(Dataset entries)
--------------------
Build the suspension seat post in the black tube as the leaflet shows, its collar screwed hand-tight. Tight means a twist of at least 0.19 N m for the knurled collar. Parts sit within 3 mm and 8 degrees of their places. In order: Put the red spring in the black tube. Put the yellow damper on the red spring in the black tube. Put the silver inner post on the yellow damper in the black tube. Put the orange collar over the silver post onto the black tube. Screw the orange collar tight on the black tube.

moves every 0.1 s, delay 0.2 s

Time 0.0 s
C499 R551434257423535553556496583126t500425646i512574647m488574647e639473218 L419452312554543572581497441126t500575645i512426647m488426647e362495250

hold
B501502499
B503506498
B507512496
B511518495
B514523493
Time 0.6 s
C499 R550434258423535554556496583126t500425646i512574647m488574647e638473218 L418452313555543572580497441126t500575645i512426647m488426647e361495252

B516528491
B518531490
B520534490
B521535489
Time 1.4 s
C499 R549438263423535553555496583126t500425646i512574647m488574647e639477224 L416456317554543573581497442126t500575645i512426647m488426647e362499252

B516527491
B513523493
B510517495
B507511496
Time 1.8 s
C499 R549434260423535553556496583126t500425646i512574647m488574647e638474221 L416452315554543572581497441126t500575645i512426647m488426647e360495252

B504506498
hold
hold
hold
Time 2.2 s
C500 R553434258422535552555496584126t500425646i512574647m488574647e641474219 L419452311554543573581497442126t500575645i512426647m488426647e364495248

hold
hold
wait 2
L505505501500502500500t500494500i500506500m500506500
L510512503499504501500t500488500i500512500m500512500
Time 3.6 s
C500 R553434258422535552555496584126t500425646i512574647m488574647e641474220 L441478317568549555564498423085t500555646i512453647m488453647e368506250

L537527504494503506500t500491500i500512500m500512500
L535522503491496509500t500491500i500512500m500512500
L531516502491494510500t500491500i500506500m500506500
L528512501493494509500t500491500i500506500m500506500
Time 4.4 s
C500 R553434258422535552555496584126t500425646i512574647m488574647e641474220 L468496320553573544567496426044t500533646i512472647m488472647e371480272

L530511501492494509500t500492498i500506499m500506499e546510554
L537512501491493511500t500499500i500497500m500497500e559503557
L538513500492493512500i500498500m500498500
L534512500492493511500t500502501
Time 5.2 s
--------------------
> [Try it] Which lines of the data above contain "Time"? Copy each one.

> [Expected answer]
Time 0.0 s
Time 0.6 s
Time 1.4 s
Time 1.8 s
Time 2.2 s
Time 3.6 s
Time 4.4 s
Time 5.2 s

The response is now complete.